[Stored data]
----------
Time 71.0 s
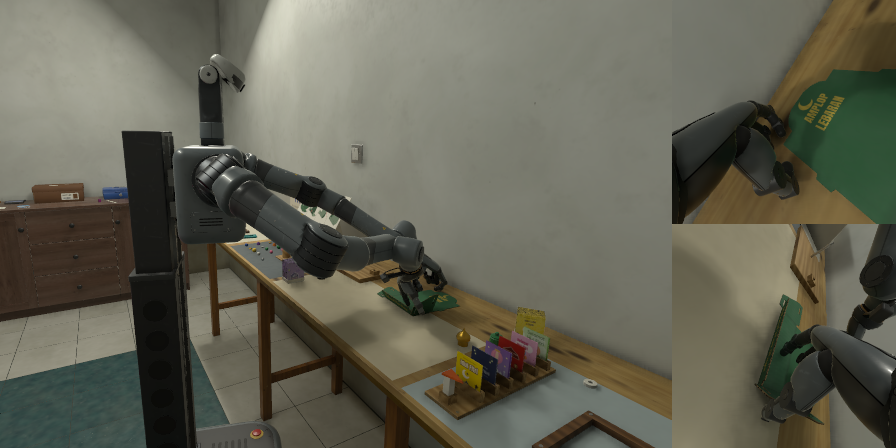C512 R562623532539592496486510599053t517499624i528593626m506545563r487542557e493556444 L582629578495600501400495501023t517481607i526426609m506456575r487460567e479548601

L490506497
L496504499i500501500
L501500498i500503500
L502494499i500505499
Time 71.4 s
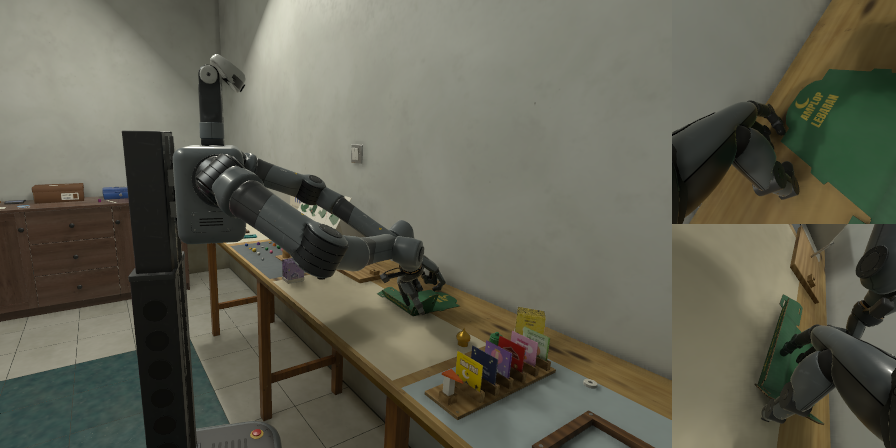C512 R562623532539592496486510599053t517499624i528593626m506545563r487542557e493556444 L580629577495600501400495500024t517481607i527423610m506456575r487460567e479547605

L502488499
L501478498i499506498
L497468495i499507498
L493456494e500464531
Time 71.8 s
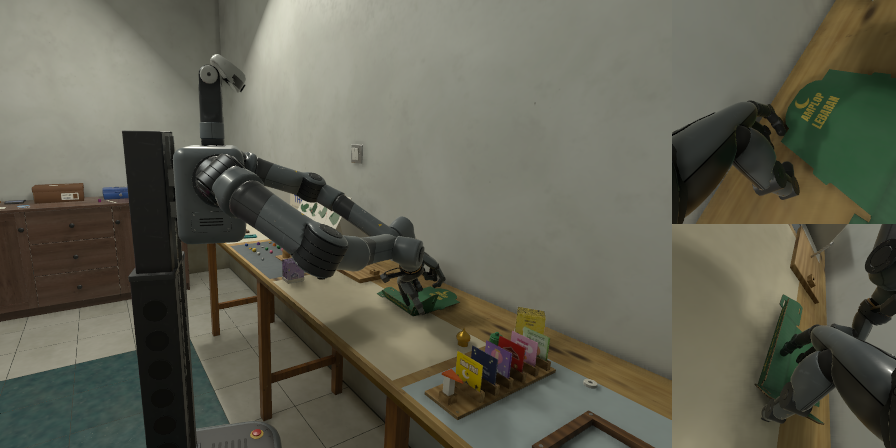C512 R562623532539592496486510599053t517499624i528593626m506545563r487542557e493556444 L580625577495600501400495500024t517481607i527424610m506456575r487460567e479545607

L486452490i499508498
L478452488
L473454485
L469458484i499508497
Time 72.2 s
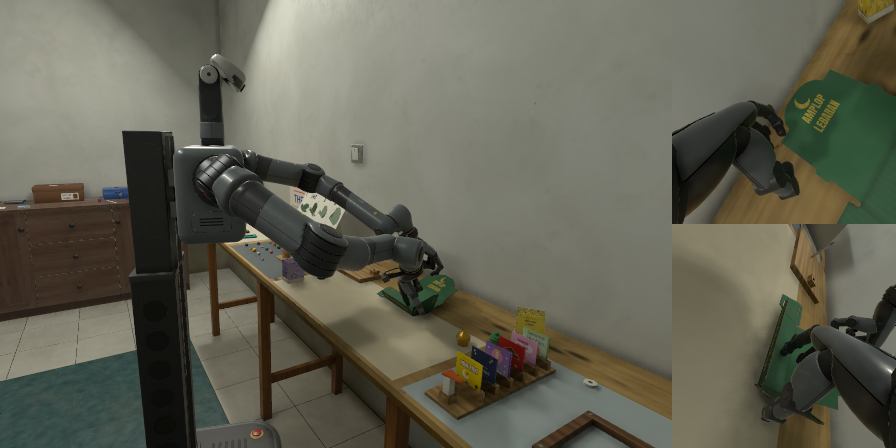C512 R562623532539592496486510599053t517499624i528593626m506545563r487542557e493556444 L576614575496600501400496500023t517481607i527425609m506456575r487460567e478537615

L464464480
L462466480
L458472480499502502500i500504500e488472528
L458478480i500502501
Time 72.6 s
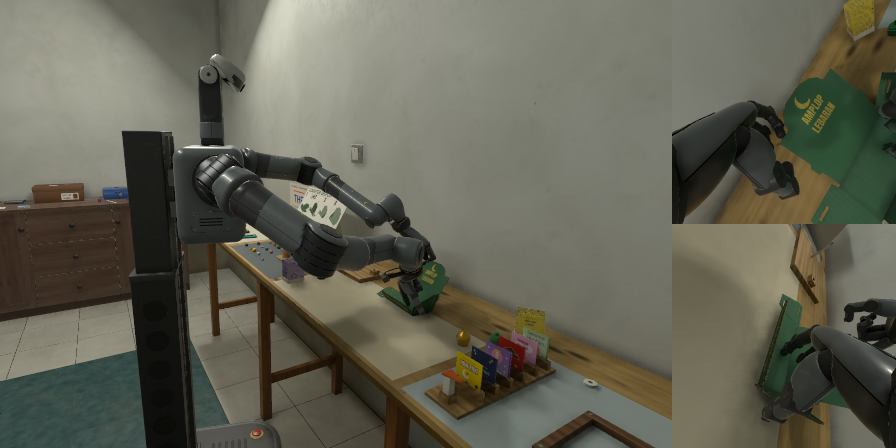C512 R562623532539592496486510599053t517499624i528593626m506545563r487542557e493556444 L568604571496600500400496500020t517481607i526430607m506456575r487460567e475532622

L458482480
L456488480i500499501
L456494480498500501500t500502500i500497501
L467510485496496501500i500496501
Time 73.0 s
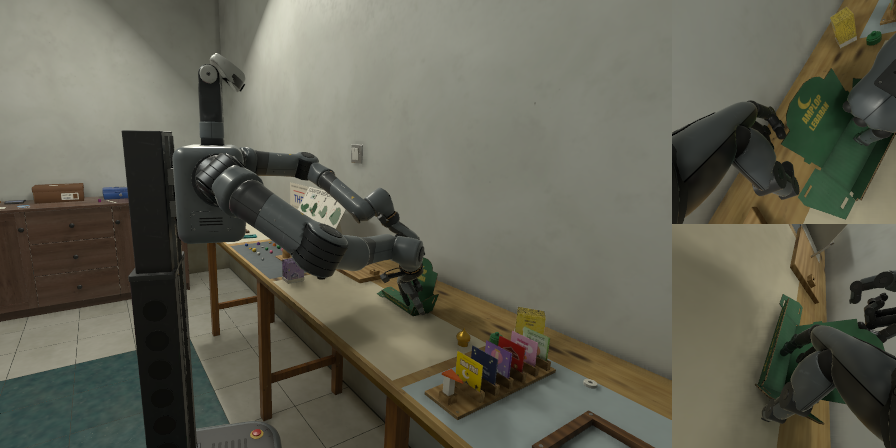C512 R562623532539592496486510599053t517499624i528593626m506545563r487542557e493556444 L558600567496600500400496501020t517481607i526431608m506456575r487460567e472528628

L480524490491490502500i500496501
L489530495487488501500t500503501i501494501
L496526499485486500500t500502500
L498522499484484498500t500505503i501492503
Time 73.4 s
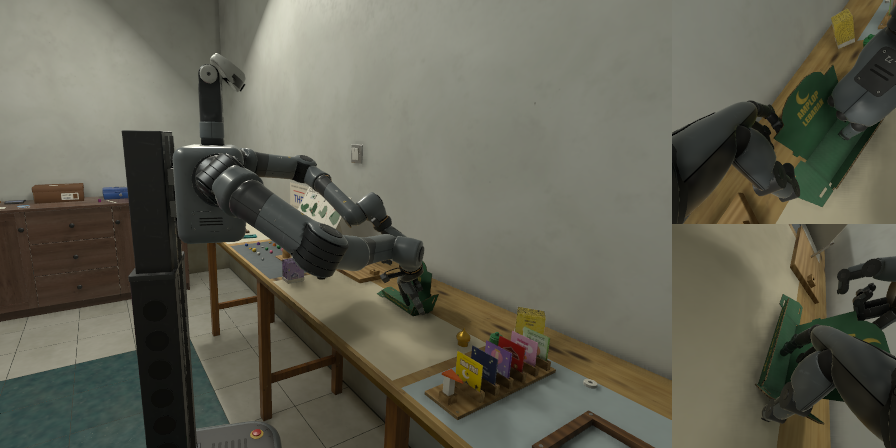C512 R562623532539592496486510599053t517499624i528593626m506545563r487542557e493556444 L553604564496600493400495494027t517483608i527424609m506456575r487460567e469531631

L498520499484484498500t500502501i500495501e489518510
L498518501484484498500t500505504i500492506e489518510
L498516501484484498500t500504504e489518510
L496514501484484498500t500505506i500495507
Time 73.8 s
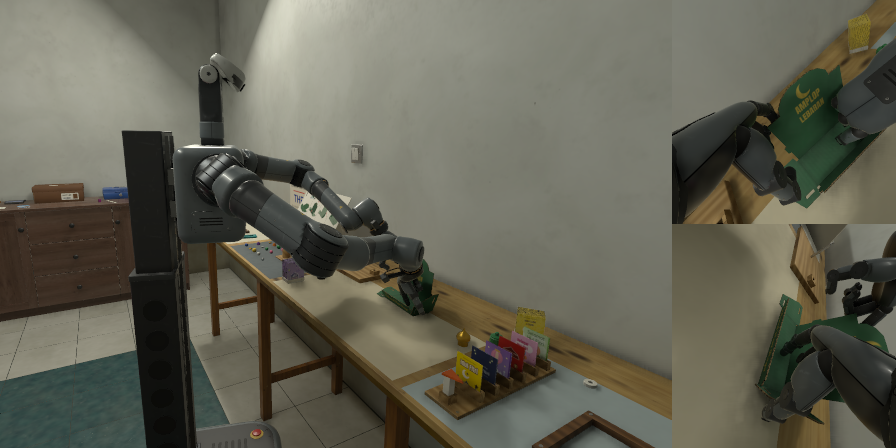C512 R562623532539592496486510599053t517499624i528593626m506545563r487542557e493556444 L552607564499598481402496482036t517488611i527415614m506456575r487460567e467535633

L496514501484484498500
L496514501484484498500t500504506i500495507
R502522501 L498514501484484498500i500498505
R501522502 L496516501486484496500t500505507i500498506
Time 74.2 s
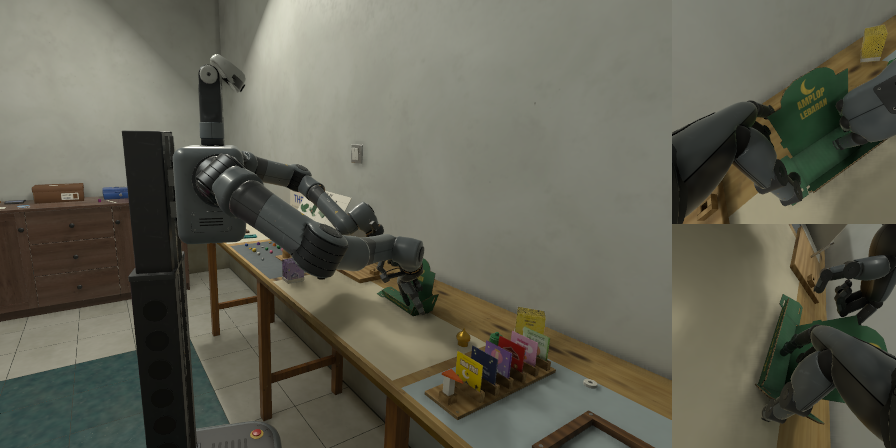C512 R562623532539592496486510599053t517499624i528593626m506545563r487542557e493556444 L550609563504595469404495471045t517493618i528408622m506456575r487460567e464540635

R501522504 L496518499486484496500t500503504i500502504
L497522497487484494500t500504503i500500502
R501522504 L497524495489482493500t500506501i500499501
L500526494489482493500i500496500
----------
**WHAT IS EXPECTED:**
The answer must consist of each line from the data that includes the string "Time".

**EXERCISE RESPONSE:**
Time 71.0 s
Time 71.4 s
Time 71.8 s
Time 72.2 s
Time 72.6 s
Time 73.0 s
Time 73.4 s
Time 73.8 s
Time 74.2 s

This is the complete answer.